Since the government can’t tell us which part of the stream of
TCP/IP data is the outside of the envelope and which is the inside, the analogy just doesn’t work. It’s not a way to elucidate technical concepts to an audience without expertise — it’s a way to confuse the audience to push an agenda.
At this point you might accuse me of being disingenuous though.
There are higher level (ie. more abstracted) protocols than
TCP. For example, when you visit a webpage, you’re using the
hypertext transport protocol (
HTTP). Your computer:
- sends some
IP packets to your router (and beyond) that…
- establish a
TCP connection to a server like
heeris.id.au, over which…
- requests like
GET /brandis-is-an-idiot are sent, and then…
- the server sends you the contents of the page you requested.
The politician’s analogy might well work in reference to one of these higher-level protocols then — perhaps
HTTP or email? The address used in the
TCP layer will be subject to data retention, but not the contents of the
HTTP session. So
TCP = envelope,
HTTP = letter…?
No, that can’t be right: the full
uniform resource locator) that you see in the address bar contains both the host (used by
TCP) and the resource (used by
the TCP part (ie.
⬐ this ⬎
⬑ this ⬏
is in the HTTP part
(ie. the letter)
By their own analogy, they’re going to have to “open” the
TCP/IP “envelope” to “read” the
HTTP “letter” to extract and retain the full URL. Brandis explicitly mentioned recording web pages in one of his interviews.
The whole metaphor breaks down no matter which protocol you try to apply it to. The email address is just another line in the same stream of data containing the contents. And so on.

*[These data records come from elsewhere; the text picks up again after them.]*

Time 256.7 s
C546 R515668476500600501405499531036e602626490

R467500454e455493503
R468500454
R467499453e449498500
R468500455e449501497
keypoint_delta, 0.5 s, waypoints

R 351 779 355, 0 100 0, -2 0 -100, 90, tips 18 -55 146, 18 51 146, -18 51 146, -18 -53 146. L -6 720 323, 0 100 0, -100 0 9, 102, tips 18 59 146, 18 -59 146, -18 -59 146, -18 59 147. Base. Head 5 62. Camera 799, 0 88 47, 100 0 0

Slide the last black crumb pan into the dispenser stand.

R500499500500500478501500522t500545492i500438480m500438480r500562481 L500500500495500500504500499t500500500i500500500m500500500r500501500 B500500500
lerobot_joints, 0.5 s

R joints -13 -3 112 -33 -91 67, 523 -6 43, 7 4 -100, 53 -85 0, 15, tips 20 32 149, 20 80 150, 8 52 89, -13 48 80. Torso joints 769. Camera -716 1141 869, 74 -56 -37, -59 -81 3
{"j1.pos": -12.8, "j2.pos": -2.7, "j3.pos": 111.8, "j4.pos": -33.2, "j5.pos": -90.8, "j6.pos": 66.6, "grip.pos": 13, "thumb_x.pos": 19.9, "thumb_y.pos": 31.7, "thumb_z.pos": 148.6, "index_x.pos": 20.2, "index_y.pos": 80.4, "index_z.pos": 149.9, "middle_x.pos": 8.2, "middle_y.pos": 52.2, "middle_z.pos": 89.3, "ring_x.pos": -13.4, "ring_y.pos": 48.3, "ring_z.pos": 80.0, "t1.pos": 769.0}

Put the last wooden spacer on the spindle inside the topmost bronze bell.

Someone’s Going to have to Actually Do It
And here we get to another problem, and the crux of why such an analogy is garbage: they have their analogy, but they didn’t even start from a real concept. They are literally implementing an analogy as policy.
Think about it: at some point, after these laws are passed, someone is going to have to actually sit down and write some code to do this, and nobody knows what they’ll be implementing.
We know they don’t know, because when Brandis or Abbott or anyone advocating for data retention are directly asked about this, they spew utterly incoherent nonsense.
But I Still Don’t Know what an Internet is!
You know what? If you want to advocate for a fundamental change in how a technology functions, if you want to enforce expensive, sweeping, invasive tampering with a major class of infrastructure, FUCKING LEARN HOW IT WORKS.
Here’s another tip: if a politician is speaking to you like you’re a child, maybe don’t take it at face value like a chump. Yes, you. Yes, even if it’s the Prime Minister. Yes, even if it’s Scott Ludlam. Yes, even if you are a child. Especially if you’re a child.
Because if your goal is to stop certain kinds of crime, and you notice that criminals use the internet to communicate, then if you waffle on about envelopes and letters and tubes and traffic and don’t understand what’s involved: you will NEVER, EVER actually achieve your stated goal anyway.
Next time some technologically illiterate mouthpiece tries to argue about “the outside of an envelope,” or somesuch, insist that they talk details. Because there is only one way to become immune to misguided agendas pushed through puerile analogies: it is to simply not need them.